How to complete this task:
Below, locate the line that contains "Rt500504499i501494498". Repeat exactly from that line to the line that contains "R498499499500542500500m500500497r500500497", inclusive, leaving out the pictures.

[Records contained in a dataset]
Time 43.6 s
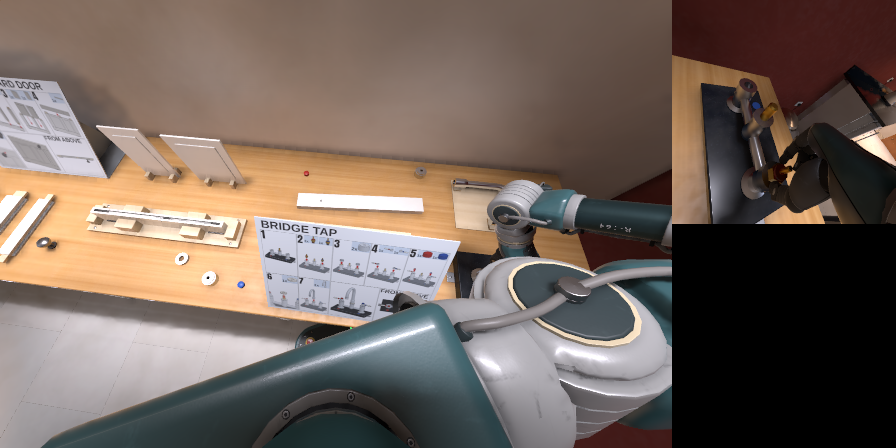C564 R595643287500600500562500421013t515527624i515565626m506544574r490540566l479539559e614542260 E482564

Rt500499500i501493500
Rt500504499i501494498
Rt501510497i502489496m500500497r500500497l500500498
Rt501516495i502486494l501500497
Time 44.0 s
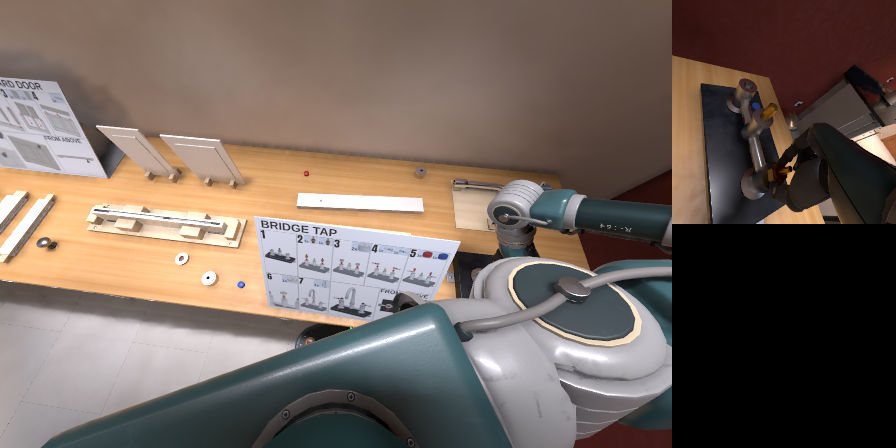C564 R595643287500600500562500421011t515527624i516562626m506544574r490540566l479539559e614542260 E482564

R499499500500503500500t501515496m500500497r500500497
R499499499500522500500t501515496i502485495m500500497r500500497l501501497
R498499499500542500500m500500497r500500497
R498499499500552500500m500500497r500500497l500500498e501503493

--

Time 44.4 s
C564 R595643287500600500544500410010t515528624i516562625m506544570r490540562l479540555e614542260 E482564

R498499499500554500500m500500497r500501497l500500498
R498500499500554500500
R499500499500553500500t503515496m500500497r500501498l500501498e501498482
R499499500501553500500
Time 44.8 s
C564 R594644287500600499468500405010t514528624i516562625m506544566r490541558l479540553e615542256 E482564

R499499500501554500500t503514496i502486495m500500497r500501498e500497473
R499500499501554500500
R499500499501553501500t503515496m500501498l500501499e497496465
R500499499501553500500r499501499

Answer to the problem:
Rt500504499i501494498
Rt501510497i502489496m500500497r500500497l500500498
Rt501516495i502486494l501500497
Time 44.0 s
C564 R595643287500600500562500421011t515527624i516562626m506544574r490540566l479539559e614542260 E482564

R499499500500503500500t501515496m500500497r500500497
R499499499500522500500t501515496i502485495m500500497r500500497l501501497
R498499499500542500500m500500497r500500497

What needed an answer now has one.